September 18, 2003
Immigrants and the Recall
Who would have thought that a recall campaign built around the energy and budget crises might end up being decided by attitudes toward immigrants? Yet that may be what happens on Election Day. The controversy over a new law granting driver's licenses to undocumented residents may reframe the election around the under-the-surface issue of 1990s California: How do we feel about how immigration has changed California? How might the injection of this issue affect Jewish voting in the recall election? Perhaps the last time immigration dominated a statewide election might be a place to look for answers.

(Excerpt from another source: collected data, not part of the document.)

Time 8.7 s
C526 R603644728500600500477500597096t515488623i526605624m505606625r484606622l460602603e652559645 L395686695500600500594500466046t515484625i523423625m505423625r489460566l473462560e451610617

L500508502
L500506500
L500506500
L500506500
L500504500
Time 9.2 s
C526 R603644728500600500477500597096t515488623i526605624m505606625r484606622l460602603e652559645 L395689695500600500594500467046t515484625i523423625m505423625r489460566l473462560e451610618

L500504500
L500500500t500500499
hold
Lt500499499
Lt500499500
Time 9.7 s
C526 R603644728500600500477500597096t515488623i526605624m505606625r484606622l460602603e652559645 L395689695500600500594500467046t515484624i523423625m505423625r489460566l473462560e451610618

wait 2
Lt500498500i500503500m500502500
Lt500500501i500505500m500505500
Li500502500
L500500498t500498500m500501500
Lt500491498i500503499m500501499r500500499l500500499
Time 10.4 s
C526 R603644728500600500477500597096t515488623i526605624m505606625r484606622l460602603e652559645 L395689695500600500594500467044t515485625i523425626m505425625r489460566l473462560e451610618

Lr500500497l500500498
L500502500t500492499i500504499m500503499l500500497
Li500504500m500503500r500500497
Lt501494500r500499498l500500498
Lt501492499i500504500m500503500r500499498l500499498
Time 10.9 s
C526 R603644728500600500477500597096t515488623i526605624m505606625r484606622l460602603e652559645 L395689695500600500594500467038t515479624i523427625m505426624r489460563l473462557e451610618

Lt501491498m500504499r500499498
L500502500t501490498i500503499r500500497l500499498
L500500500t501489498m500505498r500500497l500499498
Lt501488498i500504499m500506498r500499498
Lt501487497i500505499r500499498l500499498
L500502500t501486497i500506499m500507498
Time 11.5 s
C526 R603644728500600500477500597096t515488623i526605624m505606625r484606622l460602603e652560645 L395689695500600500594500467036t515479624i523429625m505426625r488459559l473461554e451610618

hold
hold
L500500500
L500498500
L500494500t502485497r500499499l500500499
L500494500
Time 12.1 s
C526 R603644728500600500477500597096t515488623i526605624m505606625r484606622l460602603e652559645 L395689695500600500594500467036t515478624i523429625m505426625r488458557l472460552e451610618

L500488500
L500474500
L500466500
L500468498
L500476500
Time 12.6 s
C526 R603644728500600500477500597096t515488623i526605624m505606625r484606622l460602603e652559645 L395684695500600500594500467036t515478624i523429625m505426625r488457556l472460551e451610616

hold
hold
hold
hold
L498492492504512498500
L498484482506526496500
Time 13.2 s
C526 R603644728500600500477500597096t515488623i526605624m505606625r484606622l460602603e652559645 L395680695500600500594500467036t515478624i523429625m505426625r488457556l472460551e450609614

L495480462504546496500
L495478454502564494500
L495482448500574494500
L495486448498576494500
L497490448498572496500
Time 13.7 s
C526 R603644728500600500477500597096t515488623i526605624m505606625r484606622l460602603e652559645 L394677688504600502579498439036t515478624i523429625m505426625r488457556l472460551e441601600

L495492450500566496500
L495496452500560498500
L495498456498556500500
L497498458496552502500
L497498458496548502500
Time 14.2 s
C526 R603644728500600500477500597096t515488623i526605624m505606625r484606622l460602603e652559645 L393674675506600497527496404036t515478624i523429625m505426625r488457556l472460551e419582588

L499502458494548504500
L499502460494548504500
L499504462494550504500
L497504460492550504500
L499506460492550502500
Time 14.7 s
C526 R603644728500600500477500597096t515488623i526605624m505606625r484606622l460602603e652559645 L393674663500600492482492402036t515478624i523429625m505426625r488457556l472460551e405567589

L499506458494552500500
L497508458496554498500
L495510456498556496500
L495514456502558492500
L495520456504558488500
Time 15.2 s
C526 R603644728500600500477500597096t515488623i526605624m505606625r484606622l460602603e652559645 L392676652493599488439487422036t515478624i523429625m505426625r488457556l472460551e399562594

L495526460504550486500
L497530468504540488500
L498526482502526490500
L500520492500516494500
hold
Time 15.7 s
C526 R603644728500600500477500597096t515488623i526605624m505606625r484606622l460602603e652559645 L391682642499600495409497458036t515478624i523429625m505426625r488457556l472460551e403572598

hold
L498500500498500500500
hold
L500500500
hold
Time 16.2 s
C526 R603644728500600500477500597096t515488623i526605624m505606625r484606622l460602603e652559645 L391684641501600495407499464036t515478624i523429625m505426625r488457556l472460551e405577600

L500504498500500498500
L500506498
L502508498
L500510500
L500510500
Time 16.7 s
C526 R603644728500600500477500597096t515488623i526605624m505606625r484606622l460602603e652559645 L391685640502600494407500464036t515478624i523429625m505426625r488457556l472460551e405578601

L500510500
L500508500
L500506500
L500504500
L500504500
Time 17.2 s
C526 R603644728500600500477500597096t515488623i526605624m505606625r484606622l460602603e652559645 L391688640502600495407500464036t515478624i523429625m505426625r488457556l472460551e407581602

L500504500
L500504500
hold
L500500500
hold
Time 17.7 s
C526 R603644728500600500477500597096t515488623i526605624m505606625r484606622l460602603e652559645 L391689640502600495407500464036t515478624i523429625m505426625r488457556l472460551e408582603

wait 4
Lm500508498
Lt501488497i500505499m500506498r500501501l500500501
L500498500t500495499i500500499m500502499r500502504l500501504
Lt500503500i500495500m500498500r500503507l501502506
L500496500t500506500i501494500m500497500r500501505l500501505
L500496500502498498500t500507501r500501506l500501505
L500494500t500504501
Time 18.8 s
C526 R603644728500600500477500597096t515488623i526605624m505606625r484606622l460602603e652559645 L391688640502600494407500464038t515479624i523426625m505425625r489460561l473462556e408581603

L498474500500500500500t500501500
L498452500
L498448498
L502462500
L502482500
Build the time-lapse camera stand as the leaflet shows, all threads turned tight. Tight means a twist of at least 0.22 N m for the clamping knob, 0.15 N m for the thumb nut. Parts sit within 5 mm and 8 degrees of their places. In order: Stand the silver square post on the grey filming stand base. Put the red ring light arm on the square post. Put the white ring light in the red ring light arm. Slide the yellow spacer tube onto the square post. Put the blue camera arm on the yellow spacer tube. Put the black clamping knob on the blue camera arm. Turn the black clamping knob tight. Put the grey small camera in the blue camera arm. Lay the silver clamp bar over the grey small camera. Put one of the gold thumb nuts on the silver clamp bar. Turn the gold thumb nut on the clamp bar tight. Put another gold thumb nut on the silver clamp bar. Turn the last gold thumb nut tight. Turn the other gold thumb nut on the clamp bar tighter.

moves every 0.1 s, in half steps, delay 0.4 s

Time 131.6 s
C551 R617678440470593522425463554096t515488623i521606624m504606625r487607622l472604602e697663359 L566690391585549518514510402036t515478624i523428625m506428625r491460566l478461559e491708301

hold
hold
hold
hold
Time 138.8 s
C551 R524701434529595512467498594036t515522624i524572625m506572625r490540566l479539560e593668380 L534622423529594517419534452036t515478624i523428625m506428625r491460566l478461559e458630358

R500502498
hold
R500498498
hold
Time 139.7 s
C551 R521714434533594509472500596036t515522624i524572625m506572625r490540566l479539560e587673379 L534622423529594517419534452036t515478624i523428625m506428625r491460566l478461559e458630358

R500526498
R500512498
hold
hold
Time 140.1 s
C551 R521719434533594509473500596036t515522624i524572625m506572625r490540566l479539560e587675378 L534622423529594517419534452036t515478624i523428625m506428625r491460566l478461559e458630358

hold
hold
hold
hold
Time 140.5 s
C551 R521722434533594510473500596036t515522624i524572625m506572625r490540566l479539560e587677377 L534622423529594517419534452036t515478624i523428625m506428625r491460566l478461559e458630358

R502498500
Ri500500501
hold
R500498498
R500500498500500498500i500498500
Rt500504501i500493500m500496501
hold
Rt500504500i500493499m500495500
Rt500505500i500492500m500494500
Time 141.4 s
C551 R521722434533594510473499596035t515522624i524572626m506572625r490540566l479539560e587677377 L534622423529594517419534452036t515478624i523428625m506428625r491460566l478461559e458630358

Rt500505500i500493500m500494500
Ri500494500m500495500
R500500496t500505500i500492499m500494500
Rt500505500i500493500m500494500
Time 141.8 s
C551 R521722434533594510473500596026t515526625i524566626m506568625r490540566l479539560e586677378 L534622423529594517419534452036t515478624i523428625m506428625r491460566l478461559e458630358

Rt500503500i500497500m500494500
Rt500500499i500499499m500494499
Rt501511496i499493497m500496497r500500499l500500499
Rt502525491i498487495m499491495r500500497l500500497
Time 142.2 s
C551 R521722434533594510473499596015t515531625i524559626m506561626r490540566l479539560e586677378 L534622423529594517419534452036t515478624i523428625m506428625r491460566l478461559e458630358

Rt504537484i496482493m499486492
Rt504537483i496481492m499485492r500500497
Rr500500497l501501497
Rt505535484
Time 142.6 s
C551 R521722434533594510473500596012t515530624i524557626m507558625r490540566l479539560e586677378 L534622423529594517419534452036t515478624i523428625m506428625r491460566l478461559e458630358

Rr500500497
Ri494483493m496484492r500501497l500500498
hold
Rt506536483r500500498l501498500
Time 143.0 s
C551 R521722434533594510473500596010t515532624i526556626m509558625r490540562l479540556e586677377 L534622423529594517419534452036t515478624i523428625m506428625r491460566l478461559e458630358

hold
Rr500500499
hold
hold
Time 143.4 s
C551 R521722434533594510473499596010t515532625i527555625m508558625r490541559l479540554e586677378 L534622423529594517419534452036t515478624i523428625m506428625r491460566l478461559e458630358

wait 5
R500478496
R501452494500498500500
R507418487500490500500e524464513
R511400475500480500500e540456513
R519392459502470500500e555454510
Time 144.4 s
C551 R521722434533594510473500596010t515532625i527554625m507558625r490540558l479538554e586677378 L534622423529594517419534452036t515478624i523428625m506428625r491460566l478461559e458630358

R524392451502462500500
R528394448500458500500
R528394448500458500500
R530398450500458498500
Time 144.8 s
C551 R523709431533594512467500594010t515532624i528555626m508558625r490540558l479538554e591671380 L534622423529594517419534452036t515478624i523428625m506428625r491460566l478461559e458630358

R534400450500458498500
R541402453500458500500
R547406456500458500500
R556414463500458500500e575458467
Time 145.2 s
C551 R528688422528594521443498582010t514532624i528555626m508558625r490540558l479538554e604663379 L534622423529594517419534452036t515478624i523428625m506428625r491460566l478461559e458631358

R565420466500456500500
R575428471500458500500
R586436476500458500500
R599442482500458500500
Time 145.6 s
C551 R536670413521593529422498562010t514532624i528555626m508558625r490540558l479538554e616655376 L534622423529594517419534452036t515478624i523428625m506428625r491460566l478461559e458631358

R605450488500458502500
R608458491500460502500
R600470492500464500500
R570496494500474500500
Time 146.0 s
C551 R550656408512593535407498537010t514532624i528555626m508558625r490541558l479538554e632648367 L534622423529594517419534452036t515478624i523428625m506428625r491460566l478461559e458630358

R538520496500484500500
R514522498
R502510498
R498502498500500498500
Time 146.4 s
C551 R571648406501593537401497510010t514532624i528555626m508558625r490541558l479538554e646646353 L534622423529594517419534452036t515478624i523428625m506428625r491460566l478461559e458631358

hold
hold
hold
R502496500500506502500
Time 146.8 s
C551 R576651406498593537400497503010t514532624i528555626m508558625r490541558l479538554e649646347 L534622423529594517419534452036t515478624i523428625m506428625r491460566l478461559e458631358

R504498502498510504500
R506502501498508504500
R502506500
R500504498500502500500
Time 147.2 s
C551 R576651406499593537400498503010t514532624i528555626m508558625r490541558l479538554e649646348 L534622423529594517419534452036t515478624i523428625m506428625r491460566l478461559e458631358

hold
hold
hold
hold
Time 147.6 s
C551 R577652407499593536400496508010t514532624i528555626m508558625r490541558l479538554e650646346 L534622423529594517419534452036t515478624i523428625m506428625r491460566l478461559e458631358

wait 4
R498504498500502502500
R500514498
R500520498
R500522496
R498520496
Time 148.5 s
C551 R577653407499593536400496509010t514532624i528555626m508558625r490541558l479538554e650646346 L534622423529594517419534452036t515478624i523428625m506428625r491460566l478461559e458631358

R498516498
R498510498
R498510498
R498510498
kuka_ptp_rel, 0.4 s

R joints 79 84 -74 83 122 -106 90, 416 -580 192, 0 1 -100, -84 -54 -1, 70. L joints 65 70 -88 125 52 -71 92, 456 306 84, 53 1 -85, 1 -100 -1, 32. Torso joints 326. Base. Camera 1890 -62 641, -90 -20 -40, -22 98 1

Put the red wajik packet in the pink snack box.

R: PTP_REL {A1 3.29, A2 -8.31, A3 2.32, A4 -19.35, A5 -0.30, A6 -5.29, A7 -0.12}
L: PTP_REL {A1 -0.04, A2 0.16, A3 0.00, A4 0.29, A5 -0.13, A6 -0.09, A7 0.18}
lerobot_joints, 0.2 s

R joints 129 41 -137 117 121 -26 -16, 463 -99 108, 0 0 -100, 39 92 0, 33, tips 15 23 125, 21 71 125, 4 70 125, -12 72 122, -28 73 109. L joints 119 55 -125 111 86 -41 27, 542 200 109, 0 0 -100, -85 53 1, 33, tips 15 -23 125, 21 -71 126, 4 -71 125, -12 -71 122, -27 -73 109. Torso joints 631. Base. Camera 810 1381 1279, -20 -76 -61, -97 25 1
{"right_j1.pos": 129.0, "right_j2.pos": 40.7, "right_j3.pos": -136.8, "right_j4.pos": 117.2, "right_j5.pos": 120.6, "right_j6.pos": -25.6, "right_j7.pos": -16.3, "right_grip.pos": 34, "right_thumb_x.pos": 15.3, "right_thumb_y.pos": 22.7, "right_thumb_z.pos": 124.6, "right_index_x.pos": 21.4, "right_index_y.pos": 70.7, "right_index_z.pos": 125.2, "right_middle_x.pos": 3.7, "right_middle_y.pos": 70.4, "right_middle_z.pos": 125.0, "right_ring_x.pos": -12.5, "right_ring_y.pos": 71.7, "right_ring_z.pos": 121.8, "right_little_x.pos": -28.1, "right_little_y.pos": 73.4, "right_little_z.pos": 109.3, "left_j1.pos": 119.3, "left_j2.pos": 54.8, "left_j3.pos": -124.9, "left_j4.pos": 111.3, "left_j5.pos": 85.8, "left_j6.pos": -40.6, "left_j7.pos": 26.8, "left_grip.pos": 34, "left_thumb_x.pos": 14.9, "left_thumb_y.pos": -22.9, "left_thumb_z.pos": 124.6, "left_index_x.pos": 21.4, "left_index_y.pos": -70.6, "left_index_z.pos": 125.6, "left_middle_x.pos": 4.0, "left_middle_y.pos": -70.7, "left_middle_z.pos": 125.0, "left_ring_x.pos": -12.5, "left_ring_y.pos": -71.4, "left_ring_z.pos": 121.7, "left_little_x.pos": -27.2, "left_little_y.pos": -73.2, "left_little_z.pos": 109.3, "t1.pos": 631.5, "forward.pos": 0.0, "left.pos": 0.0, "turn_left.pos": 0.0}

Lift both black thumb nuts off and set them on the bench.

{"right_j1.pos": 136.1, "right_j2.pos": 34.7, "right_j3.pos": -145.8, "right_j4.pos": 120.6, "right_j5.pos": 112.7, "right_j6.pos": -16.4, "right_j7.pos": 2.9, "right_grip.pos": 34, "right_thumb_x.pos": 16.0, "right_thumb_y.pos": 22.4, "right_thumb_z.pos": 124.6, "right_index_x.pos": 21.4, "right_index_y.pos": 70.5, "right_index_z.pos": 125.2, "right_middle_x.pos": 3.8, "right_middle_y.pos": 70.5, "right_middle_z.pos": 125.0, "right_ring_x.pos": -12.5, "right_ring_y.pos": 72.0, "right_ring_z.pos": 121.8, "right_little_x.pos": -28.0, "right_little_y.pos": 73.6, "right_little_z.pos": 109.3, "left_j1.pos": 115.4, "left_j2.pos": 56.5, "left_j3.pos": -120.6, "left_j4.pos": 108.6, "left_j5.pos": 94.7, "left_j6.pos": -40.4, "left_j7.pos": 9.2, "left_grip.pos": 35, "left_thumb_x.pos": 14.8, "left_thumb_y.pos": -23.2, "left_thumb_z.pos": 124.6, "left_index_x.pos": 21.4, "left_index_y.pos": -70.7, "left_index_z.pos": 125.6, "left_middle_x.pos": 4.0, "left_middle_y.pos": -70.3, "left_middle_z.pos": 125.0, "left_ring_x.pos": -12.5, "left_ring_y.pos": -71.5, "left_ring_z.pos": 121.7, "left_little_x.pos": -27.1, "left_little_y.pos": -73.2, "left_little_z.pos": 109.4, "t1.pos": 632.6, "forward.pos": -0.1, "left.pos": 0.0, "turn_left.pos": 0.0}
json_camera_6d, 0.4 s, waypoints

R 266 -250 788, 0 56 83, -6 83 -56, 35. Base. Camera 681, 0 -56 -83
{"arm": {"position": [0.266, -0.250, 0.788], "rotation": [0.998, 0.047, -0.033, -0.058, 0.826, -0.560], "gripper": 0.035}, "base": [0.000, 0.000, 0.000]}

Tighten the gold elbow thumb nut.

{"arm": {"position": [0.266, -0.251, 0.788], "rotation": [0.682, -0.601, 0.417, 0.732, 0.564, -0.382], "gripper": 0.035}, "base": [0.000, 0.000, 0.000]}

The immigration issue burst into state politics in 1994 when unpopular Republican Gov. Pete Wilson used Proposition 187, a measure to deny public services to undocumented residents, to save his reelection. In a famous commercial, shadowy pictures of immigrants apparently crossing the border, with the caption: "They keep coming." Proposition 187 passed 2-1, and Wilson survived.
What saved Wilson devastated Republicans statewide; Latinos came to view Proposition 187 as an assault on their own community. A million new Latino voters joined the California electorate in the 1990s, and Pete Wilson remains an unwelcome name in Latino households. Wilson delivered California to the Democrats, as Latino participation powered Democrats to statewide victories and a sweep of all state offices in 2002.
Proposition 187 created new coalition patterns in California. Previously, conflict over the role of African Americans had structured much of party politics. But with Proposition 187, the role of Latino immigrants emerged as a new and critical cleavage. The strongest opposition to 187 came from Latinos who voted against it 77-23 percent. African Americans, pressured by demographic changes in their own neighborhoods, were ambivalent, but only 47 percent favored the proposition. Not surprisingly, the strongest support for Proposition 187 came from whites (especially men), conservatives and Republicans, all of whom provided huge margins in favor. According to a Los Angeles Times exit poll, 78 percent of Republicans and conservatives and 63 percent of all whites backed it.
Jews were quite different from other whites, and only 45 percent voted for Proposition 187. Most Jewish organizations spoke out against it. The fact, however, that a minority of African Americans and Jews were to some degree drawn to the reaction against immigration showed how sensitive and volatile the issue was in those days. Yet for neither group did Proposition 187 become the wedge to remove them from the Democratic Party loyalty they have shown since.
The recall election is already polarizing white voters, particularly Republicans on one side, and minority voters, mostly Democrats, on the other. Independent candidates are becoming irrelevant, and the partisan, ideological, racial and ethnic lines are emerging with full clarity. The driver's license issue will keep driving those wedges into the electorate, particularly as Arnold Schwarzenegger tries to strengthen his shaky hold on Republican conservatives and Cruz Bustamante seeks to maximize his support from Latinos. Each has something to gain. Schwarzenegger, having avoided debates and specifics on important matters of state policy, can take a visible position on an issue without alienating conservatives. Bustamante can try to reach the minority of Latino voters who currently say they may vote for Schwarzenegger.
If the battle is close, white Democrats (and especially Jews) might hold the balance of power. Historically race and ethnicity have proven to be the most reliable ways to move white voters from the Democratic to the Republican column. Democratic candidates have to struggle to win enough white votes to overcome this effect, and Jewish support has therefore been crucial to Democratic candidates. Jews have been more resistant than other whites to these race-based appeals, but have on occasion leaned rightward.
Jews are likely to vote in their usual disproportionate numbers, and in this intensely fought election a high-turnout voting group is exceptionally important. And, as usual, in racially tinged political battles, Jews will be somewhere between the minority and the white position. How far along either path Jewish voters travel on Election Day, may determine this historic election.
Driver's licenses may be the path to a Republican takeover of the governor's office. But that road has perils for Republicans as well. Nowadays, dreaming of California as it was before immigration seems out of place. Members of both parties in Congress are debating proposals to normalize the status of undocumented workers. In that context, driver's licenses are hardly far away anyway. Republicans are desperate to win support from Latino voters as they worriedly examine census data showing the declining demographic power of their largely white voting base. But Republicans should also be concerned that appeals to their own conservative and in some cases nativist voters, perhaps nostalgic for a white-dominated California of years past, will not endear them to Jewish voters, either.
Raphael J. Sonenshein is a political science professor at California State University, Fullerton.